L’audience visait à attirer l’attention sur deux projets de loi sénatoriaux récemment présentés sur l’isolement cellulaire qui limiteraient considérablement son utilisation dans les prisons fédérales et les centres de détention pour immigrants. Les projets de loi, comme les efforts similaires de l’année dernière, se heurtent à de grandes difficultés face à un Congrès de plus en plus inefficace. Si elles sont adoptées, elles exigeraient que les prisons et les centres de détention recourent le moins possible à l’isolement cellulaire, garantissent au moins quatre heures par jour en dehors des cellules pour les personnes en isolement et interdisent complètement l’isolement cellulaire à certaines personnes, notamment à toute personne de moins de 25 ans. , enceinte ou diagnostiquée avec une maladie mentale grave.
Si une telle proposition avait été adoptée il y a quatre ans, Charles Leo Daniel, 61 ans, aurait probablement été exempté d’isolement. Au lieu de cela, Daniel a passé près de trois ans et demi en isolement au centre de traitement de l’immigration et des douanes du Nord-Ouest à Tacoma, dans l’État de Washington, avant de mourir en mars. Selon les agents de l’immigration, Daniel souffrait d’une maladie mentale importante (mais non précisée). Un article supplémentaire du Seattle Times a révélé que Daniel a passé près de 10 ans en isolement dans une prison d’État pour meurtre au deuxième degré avant d’être remis en détention pour immigration en vue de son expulsion en 2020.
On sait peu de choses sur Daniel, y compris ce qui l’a tué ou pourquoi il a passé autant de temps en isolement. Un rapport récent du Centre pour les droits de l’homme de l’Université de Washington a révélé que Daniel a enduré la deuxième plus longue période d’isolement parmi les migrants détenus depuis 2018. Le même rapport a révélé que l’établissement de Tacoma a eu plus recours à l’isolement cellulaire que tout autre centre de détention du pays. pays, et cela arrive à un moment où le recours à l’isolement dans les centres de détention est en augmentation.

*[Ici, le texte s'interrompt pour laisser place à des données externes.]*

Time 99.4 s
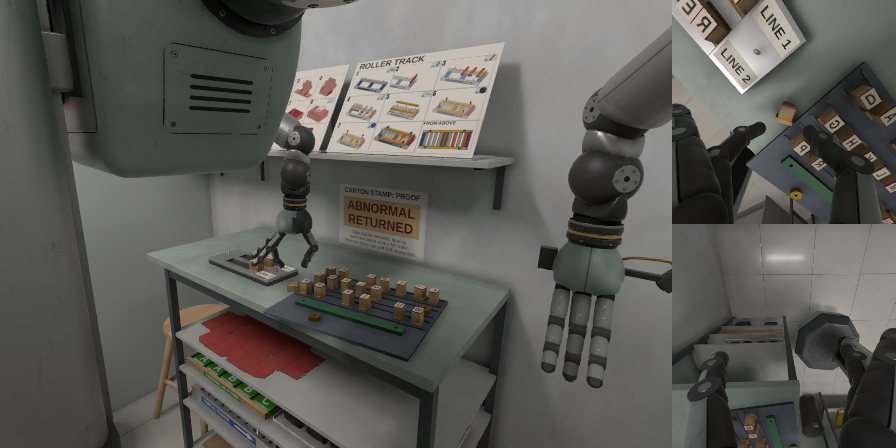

Comme la plupart des centres de détention pour immigrants, le centre de traitement ICE du Nord-Ouest à Tacoma est géré de manière privée. Les responsables de l’État de Washington ont tenté de fermer l’établissement en interdisant le fonctionnement des centres de détention privés dans l’État, mais cette décision pourrait être annulée par la loi fédérale.
Dans le New Jersey, où les législateurs de l’État ont adopté un projet de loi similaire, l’administration Biden s’est associée à des sociétés pénitentiaires privées pour tenter de faire annuler la loi pour des raisons constitutionnelles ; et nous avons gagné la première bataille pour empêcher l’application de la loi. D’une certaine manière, c’est un autre chapitre d’une bataille qui dure depuis des mois, alors que les États et le gouvernement fédéral se disputent la politique d’immigration.
Le projet de loi du Sénat maintiendrait également les personnes de moins de 25 ans hors de l’isolement, car des recherches ont montré que le développement du cerveau se poursuit jusqu’au milieu de la vingtaine. Dans le système fédéral, cela concernerait principalement les jeunes adultes, âgés de 18 à 24 ans, car le système incarcère peu de mineurs. Mais les mêmes efforts, s’ils étaient déployés par les États, pourraient avoir un impact profond sur les enfants et les adolescents, qui sont confrontés à des risques accrus liés à l’isolement cellulaire. En Caroline du Nord, un récent procès allègue qu’un groupe de jeunes âgés de 15 à 17 ans – tous noirs – sont continuellement enfermés dans des cellules si petites que « l’étendue de leurs mouvements se limite à des pompes ».
Dans un dossier déposé plus tôt ce mois-ci, l’État a nié ces allégations.